Since our faith is Christian our family attends Sunday worship at our church each week along with family activities. In the morning we have a devotional along with breakfast. Dd belongs to the Awana Club at our church, so she is learning about the Christian faith and how it applies to her everyday life. In the evening after dinner Dh reads from Arthur Maxwell's "The Bible Story."

A couple of years back I taught world cultures/world geography. The book we used for world religions was "DK Faith Just Like Mine" which is excellant!

While looking at curriculum Dh and I tend to look at material which is "non sectarian."

Resources which will teach Dd the concepts/give her a firm foundation for math, science, history, lanugage arts, foreign language, art and music.

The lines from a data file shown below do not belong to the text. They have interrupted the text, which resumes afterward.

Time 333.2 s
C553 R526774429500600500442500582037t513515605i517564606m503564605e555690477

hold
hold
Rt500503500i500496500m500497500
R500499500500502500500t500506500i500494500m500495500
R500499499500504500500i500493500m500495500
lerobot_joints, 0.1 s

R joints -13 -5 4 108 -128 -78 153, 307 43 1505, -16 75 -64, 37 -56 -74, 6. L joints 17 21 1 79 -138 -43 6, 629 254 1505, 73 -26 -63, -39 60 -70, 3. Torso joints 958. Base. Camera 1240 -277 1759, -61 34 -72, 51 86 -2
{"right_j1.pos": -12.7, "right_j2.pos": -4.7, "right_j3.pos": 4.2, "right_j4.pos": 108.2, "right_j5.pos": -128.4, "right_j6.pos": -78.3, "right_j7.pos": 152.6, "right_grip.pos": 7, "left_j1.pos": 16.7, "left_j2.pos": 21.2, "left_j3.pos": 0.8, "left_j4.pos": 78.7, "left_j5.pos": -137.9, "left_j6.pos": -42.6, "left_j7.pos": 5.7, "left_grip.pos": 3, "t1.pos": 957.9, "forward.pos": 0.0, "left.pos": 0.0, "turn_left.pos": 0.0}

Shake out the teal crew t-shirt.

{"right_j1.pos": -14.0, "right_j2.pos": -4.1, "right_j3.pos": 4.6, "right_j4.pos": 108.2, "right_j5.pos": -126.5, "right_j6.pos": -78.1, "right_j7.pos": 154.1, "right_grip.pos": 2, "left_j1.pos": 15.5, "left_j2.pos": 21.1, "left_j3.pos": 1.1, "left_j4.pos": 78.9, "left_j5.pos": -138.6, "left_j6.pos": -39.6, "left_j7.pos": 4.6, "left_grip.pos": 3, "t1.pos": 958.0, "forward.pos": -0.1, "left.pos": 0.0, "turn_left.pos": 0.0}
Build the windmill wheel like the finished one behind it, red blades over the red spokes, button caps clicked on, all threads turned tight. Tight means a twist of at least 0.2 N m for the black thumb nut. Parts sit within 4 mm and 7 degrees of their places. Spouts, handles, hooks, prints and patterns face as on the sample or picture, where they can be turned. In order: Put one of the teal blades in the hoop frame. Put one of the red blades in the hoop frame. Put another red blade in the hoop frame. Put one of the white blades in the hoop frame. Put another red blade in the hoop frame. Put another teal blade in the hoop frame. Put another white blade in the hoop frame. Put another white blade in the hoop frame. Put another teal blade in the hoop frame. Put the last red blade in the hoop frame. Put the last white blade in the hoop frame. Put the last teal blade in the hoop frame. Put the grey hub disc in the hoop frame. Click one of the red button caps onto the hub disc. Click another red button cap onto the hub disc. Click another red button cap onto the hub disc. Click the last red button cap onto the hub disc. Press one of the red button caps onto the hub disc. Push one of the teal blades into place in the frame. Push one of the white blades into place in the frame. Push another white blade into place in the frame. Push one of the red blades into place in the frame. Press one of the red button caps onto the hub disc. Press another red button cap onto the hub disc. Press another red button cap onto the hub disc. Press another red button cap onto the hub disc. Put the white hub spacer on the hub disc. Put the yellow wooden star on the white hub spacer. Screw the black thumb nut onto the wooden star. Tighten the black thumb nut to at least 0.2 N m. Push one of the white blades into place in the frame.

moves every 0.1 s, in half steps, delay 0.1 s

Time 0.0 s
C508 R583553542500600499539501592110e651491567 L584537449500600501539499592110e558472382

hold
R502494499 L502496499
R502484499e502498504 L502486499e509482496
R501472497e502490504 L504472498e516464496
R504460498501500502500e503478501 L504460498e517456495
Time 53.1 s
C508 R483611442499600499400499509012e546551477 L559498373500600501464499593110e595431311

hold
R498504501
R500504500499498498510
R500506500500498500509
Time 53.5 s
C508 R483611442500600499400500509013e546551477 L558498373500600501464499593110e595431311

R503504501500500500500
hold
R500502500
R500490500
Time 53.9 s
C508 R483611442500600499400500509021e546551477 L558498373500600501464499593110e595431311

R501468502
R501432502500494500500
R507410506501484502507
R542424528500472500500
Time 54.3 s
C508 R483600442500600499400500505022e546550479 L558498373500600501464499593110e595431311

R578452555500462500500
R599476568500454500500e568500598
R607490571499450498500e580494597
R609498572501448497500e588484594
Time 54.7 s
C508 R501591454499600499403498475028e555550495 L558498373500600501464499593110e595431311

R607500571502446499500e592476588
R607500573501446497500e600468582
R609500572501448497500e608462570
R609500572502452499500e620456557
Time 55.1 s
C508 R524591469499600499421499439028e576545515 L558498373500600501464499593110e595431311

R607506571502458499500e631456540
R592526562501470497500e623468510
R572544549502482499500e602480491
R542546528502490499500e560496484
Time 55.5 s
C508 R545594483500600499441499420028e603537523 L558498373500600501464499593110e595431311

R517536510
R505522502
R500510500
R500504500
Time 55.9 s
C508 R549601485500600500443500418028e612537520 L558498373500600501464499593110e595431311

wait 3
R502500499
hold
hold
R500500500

It is our job to teach Dd what our religious beliefs are and why we believe what we believe. It is not up to the Holtzman's, Dr. Jay Wiley, Jeannie Fulbright, or Marie Hazel to teach our child theology, it is our responsibility. If the material we choose happens to contain "theological content" we skip over it.

I like Susan's statement in the WTM, " We believe that religion's role in both the past and the present cultures is best taught by the parents from the strength of their own faith. I don't want my six year old taught religion in school. That's my job. It is my responsibility to teach my children what I believe, why I believe it, and why it makes a difference."